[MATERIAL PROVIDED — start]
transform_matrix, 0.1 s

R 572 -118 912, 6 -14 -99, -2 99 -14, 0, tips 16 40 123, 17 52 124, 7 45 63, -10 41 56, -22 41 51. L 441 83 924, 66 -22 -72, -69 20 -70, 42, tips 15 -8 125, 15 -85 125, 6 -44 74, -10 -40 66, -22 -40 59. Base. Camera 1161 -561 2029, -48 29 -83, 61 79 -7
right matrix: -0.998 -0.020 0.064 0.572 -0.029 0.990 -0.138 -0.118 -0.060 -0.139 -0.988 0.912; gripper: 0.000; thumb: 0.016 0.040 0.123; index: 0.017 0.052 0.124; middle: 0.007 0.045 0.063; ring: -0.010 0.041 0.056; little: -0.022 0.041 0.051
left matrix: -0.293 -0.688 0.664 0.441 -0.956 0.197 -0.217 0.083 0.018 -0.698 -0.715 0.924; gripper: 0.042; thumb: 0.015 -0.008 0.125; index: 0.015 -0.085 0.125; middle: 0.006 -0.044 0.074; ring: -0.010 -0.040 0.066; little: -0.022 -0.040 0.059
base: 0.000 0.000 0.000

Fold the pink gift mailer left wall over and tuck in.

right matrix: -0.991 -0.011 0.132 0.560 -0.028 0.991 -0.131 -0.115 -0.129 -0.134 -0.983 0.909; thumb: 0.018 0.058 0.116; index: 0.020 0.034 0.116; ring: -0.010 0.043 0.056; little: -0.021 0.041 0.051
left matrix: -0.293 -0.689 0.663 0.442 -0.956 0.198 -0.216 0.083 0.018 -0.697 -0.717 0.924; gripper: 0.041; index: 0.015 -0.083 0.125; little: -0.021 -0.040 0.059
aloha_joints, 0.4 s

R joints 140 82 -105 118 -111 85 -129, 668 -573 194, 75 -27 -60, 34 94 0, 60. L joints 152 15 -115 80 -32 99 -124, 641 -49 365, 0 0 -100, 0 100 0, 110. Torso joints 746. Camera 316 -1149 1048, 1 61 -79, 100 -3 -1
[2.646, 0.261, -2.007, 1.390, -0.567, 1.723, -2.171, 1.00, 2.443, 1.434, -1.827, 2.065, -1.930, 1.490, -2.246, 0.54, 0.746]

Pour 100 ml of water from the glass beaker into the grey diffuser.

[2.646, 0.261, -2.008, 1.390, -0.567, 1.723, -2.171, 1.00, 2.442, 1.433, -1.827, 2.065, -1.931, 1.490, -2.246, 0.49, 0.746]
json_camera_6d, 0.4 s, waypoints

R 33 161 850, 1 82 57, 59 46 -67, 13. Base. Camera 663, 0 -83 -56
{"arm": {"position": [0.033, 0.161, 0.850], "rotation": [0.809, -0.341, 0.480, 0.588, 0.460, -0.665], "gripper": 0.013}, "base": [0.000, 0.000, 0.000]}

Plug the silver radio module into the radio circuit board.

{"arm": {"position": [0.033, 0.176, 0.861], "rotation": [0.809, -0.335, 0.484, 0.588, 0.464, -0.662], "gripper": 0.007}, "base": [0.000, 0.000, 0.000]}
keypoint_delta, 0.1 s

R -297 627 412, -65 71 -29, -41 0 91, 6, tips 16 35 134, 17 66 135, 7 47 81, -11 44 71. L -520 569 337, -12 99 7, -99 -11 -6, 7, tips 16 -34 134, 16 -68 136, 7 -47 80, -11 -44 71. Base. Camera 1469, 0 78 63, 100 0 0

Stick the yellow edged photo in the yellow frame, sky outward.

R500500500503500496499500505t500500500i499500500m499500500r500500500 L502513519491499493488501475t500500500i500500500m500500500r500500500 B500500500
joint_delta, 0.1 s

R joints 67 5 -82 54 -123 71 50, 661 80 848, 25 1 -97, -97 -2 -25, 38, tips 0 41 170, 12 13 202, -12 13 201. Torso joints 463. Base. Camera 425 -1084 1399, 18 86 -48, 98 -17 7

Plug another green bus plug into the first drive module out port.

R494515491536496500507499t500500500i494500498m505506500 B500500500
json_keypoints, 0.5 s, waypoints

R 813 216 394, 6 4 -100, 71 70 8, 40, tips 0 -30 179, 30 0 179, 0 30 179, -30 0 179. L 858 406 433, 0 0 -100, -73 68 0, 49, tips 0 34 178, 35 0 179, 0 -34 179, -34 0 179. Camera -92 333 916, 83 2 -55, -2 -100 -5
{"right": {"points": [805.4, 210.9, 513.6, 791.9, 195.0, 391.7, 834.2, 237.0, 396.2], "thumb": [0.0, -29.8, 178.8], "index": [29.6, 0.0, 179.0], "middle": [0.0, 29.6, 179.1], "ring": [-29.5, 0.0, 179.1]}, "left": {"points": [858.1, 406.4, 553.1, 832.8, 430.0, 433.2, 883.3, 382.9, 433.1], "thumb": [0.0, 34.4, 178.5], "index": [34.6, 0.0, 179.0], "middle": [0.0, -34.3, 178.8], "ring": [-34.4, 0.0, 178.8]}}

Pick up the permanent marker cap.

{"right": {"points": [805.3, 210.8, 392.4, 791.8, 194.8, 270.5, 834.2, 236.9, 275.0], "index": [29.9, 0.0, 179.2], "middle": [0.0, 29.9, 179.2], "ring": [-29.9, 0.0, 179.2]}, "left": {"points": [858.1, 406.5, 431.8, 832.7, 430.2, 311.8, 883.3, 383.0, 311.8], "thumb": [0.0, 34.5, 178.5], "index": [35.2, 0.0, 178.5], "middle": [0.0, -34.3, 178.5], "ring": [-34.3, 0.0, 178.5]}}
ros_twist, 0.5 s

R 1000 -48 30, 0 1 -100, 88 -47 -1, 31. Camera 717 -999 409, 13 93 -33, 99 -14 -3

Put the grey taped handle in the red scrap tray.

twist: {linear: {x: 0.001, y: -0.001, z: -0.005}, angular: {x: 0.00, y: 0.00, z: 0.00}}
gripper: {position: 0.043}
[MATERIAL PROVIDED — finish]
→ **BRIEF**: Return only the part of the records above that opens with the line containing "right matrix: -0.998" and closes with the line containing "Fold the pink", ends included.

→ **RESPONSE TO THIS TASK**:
right matrix: -0.998 -0.020 0.064 0.572 -0.029 0.990 -0.138 -0.118 -0.060 -0.139 -0.988 0.912; gripper: 0.000; thumb: 0.016 0.040 0.123; index: 0.017 0.052 0.124; middle: 0.007 0.045 0.063; ring: -0.010 0.041 0.056; little: -0.022 0.041 0.051
left matrix: -0.293 -0.688 0.664 0.441 -0.956 0.197 -0.217 0.083 0.018 -0.698 -0.715 0.924; gripper: 0.042; thumb: 0.015 -0.008 0.125; index: 0.015 -0.085 0.125; middle: 0.006 -0.044 0.074; ring: -0.010 -0.040 0.066; little: -0.022 -0.040 0.059
base: 0.000 0.000 0.000

Fold the pink gift mailer left wall over and tuck in.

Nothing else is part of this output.